E com a soja chegando a valores históricos, o produtor, os técnicos e demais profissionais da área devem buscar soluções para esses desafios, afinal qualquer perda é extremamente significativa para a lucratividade do negócio.

Desafios da produção

Não é exagero dizer que o terror dos sojicultores brasileiros tem sido, há alguns anos, a ferrugem asiática. Causadora de desfolha precoce, a doença impede a completa formação dos grãos, podendo chegar à perda total da lavoura a depender da severidade. Para o controle da ferrugem, além da utilização de defensivos agrícolas, medidas legislativas e resistência genéticas são utilizadas em busca de uma maior eficiência do manejo fitossanitário.
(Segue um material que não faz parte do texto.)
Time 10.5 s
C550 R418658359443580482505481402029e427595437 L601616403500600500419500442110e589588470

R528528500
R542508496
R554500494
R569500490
Outro problema extremamente significativo, principalmente para produção de sementes de soja, é o ataque de percevejos. Esta praga é problema principalmente após o início da fase de formação de vagens, pois ocasionam danos efetivos aos grãos. Outro grande problema também está ligado ao comprometimento da qualidade e vigor do lote de sementes que tenha ataques de percevejos. Por isso, é extremamente importante a correta utilização do manejo de pragas para a manutenção da população de percevejos abaixo do nível de controle e dentro de limites suportáveis ao produtor.
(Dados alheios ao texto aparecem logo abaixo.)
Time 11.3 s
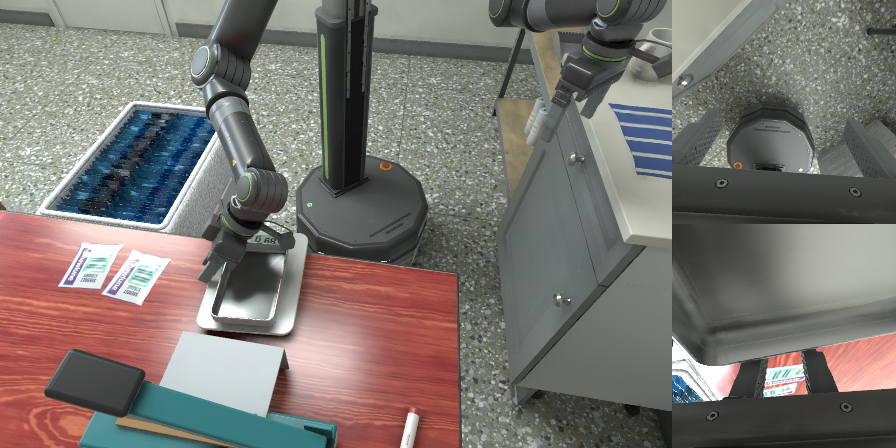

Um outro grande desafio para a cultura da soja é o comprometimento do rendimento dos grãos por conta de nematoides. E a imensa variedade desses vermes registrada para a cultura da soja causa um aumento da complexidade desse manejo. Nesse caso, estratégias de controle devem ser constantes durante a safra e a entressafra.

Quando se fala em plantas daninhas, lembramos de um problema crescente em diversas culturas. Na soja não seria diferente. E, em muitos casos, essas plantas daninhas são resistentes a diversos herbicidas, dificultando e encarecendo o manejo e o custo de produção geral da lavoura.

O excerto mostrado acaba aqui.